Google has launched Gemma 4, a groundbreaking family of open-weight AI models built on Gemini 3 research and released under the permissive Apache 2.0 license. Announced on April 1, 2026, these models prioritize efficiency, advanced reasoning, and on-device deployment across smartphones, laptops, and servers. Developers have already downloaded over 400 million Gemma variants, fueling a vibrant ecosystem.
Model Variants and Specs
Gemma 4 comes in four sizes tailored for diverse hardware: Effective 2B (E2B) and 4B (E4B) for edge devices, 26B Mixture-of-Experts (MoE), and 31B Dense. Smaller models offer 128K token context windows, while larger ones extend to 256K, enabling handling of extensive documents or conversations.

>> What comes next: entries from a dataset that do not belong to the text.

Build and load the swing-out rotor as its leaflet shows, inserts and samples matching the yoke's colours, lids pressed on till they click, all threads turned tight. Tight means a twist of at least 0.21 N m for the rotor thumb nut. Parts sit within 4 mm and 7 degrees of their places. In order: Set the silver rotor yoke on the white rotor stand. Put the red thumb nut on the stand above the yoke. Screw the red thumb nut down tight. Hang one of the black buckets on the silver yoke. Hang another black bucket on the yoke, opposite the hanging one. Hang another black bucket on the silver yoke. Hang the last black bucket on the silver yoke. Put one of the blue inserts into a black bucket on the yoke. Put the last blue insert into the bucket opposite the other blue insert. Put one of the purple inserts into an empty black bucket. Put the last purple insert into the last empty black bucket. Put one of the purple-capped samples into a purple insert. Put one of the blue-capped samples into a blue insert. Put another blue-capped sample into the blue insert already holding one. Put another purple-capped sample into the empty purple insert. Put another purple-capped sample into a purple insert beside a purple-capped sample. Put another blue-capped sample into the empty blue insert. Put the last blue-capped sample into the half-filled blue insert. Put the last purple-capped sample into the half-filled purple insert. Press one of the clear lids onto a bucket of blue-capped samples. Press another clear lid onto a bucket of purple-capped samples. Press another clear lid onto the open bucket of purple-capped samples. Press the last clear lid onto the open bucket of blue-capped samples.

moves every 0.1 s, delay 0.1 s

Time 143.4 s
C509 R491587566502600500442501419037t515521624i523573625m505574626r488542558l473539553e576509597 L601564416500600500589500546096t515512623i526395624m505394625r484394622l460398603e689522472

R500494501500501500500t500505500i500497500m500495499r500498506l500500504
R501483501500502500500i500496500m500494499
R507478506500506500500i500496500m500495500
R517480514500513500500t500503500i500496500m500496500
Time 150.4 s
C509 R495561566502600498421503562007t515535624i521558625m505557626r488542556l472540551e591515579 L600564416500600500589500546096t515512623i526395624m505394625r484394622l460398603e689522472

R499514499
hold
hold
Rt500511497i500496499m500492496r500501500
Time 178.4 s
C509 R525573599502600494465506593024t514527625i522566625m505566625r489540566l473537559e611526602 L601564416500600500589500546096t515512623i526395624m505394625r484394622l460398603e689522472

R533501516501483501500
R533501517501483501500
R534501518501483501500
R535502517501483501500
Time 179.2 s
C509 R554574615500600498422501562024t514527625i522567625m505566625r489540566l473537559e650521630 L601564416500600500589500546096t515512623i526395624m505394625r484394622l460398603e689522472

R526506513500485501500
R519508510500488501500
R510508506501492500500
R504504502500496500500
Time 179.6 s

Key specs include native multimodal support for images, audio, and video, fluency in 140+ languages, built-in function calling, and a “thinking” mode for step-by-step reasoning.
Benchmark Performance
The 31B model ranks #3 on the Arena AI text leaderboard, outperforming models 20x its size, while the 26B secures #6. It excels in coding (LiveCodeBench v6: 80% for 31B), math (AIME 2026: 89.2%), and reasoning (GPQA Diamond: 84.3%).
| Benchmark | 31B | 26B MoE | E4B |
|---|---|---|---|
| MMLU Pro | 85.2% | 82.6% | 69.4% |
| GPQA Diamond | 84.3% | 82.3% | 58.6% |
| LiveCodeBench | 80.0% | 77.1% | 52.0% |
Key Features and Capabilities
Gemma 4 supports agentic workflows with multi-step planning, tool interaction, and offline code generation. Multimodal features handle object detection, OCR, document parsing, and UI understanding at variable resolutions. Native system prompts enhance structured interactions.
Real-World Applications
Businesses deploy Gemma 4 for on-device assistants, enterprise automation, legal document analysis, and generative design in engineering. It powers privacy-focused mobile apps, autonomous agents, and real-time translation without cloud dependency.
Availability and Access
Available now on Google Cloud (Vertex AI, Cloud Run), Hugging Face, and local hardware via downloads. Run on Android devices, laptops, or GPUs—no royalties required, just attribution. Check ai.google.dev/gemma for models and docs.